Special thanks to Pangram for providing API credits to support this research!

Preface

I will first share an experience that you (a researcher, in 2026) might also have had. The rest of this post will show that it is statistically likely that you’ve had this experience, whether you know it or not.

I usually skim AI-generated text rather than actually reading it. Partly this is a defense mechanism: I have limited time and attention to read things, but nobody expends their limited time and attention to generate pure LLM text. Beyond this, AI writing usually lacks crystalline structure: at a high level it sounds fine, but upon careful reading the phrasing and sequences of words lack precision and conciseness. The parts of the text are lumped together amorphously, and the final product gives me brain fog if I attend to it with any real effort. It is like looking closer at a nice indoor plant and then noticing that it’s a fake: the leaves lack veins, the ribs are just colored in, the branches have an unnatural regularity.¹

While I was recently reading the abstract of a preprint on arXiv, I felt this characteristic brain fog setting in right after reading “…identifies XXX not only as a YYY, but also as a ZZZ…”. A couple of online AI detection tools agreed with my suspicion that the abstract was entirely AI-generated.
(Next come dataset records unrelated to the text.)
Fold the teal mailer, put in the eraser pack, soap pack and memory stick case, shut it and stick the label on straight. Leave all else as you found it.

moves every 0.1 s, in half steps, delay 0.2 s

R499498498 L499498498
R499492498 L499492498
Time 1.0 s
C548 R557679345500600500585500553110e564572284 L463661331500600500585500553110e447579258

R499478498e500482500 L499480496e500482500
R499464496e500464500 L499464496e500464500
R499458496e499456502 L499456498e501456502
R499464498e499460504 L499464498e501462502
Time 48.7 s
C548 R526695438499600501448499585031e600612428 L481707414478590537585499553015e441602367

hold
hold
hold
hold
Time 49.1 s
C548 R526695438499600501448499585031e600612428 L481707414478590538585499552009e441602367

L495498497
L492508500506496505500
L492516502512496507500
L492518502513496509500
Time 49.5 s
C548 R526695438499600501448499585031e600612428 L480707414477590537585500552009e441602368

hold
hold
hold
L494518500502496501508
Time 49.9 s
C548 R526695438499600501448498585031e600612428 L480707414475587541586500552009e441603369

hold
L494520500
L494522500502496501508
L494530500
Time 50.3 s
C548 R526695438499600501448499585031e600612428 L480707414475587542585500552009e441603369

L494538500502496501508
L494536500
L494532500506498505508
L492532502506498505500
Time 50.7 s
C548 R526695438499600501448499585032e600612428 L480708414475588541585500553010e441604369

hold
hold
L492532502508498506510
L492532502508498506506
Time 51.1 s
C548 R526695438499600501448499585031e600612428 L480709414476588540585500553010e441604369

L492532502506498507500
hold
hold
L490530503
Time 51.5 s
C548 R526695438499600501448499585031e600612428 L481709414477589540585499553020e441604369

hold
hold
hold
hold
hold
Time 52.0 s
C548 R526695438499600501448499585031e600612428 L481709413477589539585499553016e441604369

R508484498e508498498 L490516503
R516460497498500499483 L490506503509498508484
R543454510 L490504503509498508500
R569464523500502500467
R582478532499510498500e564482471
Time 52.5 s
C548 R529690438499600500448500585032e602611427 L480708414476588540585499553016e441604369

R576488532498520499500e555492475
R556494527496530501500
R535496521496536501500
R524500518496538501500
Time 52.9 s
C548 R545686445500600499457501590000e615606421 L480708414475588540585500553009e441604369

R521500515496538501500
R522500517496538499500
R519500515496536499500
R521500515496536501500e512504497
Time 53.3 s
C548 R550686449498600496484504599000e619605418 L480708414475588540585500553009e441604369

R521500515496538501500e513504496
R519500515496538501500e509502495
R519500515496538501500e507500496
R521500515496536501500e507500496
This immediately raised the question: What fraction of quant-ph abstracts on arXiv are generated by AI, and how has that changed over time? Probably God only knows. In this post, we will rather answer the related question:

How has the fraction of quant-ph abstracts on arXiv detected as AI-generated by AI detection software changed over time?

DISCLAIMER

AI detection software is not perfect. AI detection software can get things wrong: they are black box algorithms that cannot always provide reasoning to support their prediction. They can return false positives and negatives. They should be used responsibly - or perhaps not at all - for consequential decisions about scientific papers.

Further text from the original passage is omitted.